Where was Sailortown?

It was not, however, just the ships that disappeared. Ports around the world built infrastructure to deal with their regular ship traffic and a thriving dockside world catering to the needs of ships and seafarers, but these also ceased to exist. These areas of town were called "sailortowns" and "docklands". Dockland was a large area comprising of the port's dock system and the adjacent seafaring services. Within or near the docklands there was usually a place known as sailortown, which would include services for the comfort of seafarers, like pubs and taverns for food and drink, boarding houses for accommodations and shops for buying supplies like clothing, tools and provisions. In the docklands there was usually a police station, a magistrate's court and a shipping office.

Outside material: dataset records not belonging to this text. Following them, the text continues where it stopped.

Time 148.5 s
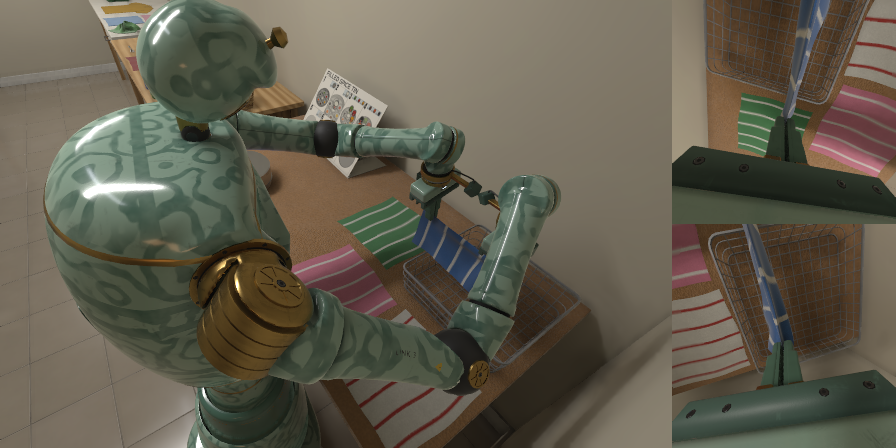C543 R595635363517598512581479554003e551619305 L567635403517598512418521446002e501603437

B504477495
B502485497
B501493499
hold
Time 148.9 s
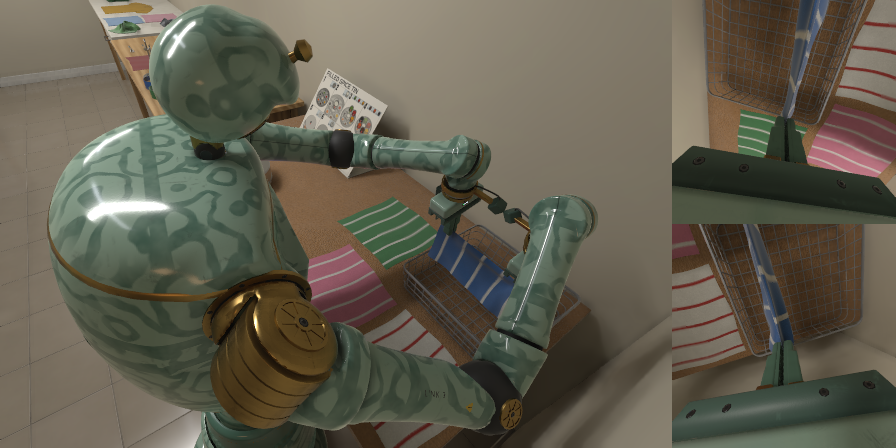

Sailortown and dockland were often written about as generic locations—international everyplaces existing in nearly every port. Cecily Fox Smith wrote that "dockland, strictly speaking, is of no country—or rather it is of all countries".

Smith and other quasi-folklorists like David Bone went in search of this elusive world called sailortown in the 1920s and '30s. Enticed by stories and songs of pub brawls, cunning prostitutes and underhanded boarding house masters, these searches revealed that sailortowns had moved, changing with the geography of the city and the orientation of the docks. Even though people like Smith seemed to be convinced that the sailortown was a space firmly contained within its boundary of streets, the changing geography of London's sailortown shows that it was less solid than people thought (Burton 2001).

Writing on Sailor town

The following song "Whiskey Johnnie" is from David Bone's Capstan Bars (1931). Bone's work reveals a majority of seafaring songs focused on exploits ashore in port, whether drinking, fighting, or just getting by.

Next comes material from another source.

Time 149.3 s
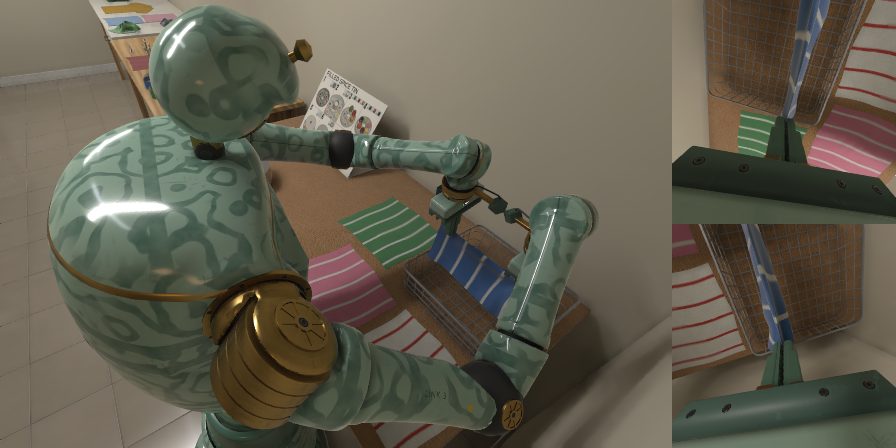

Oh, whiskey is the life of a man.
Whiskey! Johnnie!
Oh, I'll drink whiskey when I can,
Oh, Whiskey for my Johnnie!

'Twas whiskey made me pawn my clothes.
Whiskey! Johnnie!
An' whiskey got me a broken nose.
Oh, Whiskey for my Johnnie!

Oh, whiskey drove my mother mad.
Whiskey! Johnnie!
An' whiskey nearly killed my dad.
Oh, Whiskey for my Johnnie!

Oh, whiskey here, an' whiskey there.
Whiskey! Johnnie!
An' I'd drink whiskey anywhere.
Oh, Whiskey for my Johnnie!

Oh, some likes gin an' some likes beer.
Whiskey! Johnnie!
I wissht I had a barrel here.
Oh, Whiskey for my Johnnie!

If whiskey was a river, an' I could swim.
Whiskey! Johnnie!
I'd say 'here goes' an' dive right in.
Oh, Whiskey for my Johnnie

Folksinger and author, Stan Hugill's view of sailortown:

The following extracts from Stan Hugill's Sailortown (1967), show the repetitive descriptions of sailortown. As Hugill moves away from British and American sailortowns, he ceases to describe them, relying on his earlier statements. Hugill's descriptions of seafarers ashore rely almost exclusively on generalisation, titillation and shock-value.

Cardiff: "It was an area where the police always went in pairs, and often in three. In the side-streets off the 'Parade' were to be found seamen of all nationalities. The alleys and courts of the neighbourhood stank of bad sanitation, and of squalid dirt" (128-130).

New York: "Here, in the hundreds of drinking dens, dance halls, tattoo parlours, skittle alleys, boarding-houses, and tailor shops, were to be found the seamen of all nations" (158).

London: "This area was a maze of narrow, cobbled lanes, alleys, and courts, chock-a-block with overflowing humanity of the veriest dregs. All types of seamen would be rolling by" (114-115).

Liverpool: "The streets already mentioned would be agog with sailors of all nations, in various stages of sobriety or drunkenness. Nightly the gutters were filled with broken bottles and out-for-the-count tars and beachies" (97, 101).

San Francisco: "[Pacific Street] was a street of vice; a thoroughfare crowded with gamblers, thieves, bludgers, harlots, drunken sailors, and miners, its gutters cluttered with pools of spew, broken bottle splinters, and half-soused bodies, its sides lined with brothels, grog-shops, and 'hops'" (209).

Sailortown was not a contained area which was purposefully created to serve the needs of sailors, as it is so often described. Rather, it was a place where sailors went, but it catered to others, had other purposes, grew, shrank and moved with the fortunes and misfortunes of the area's patrons or nearby development. The descriptions of sailortown by Hugill and Smith were preoccupied with stereotypes of seafarers and the idea of sailortown inhabiting a space with rigid borders and specific clientele.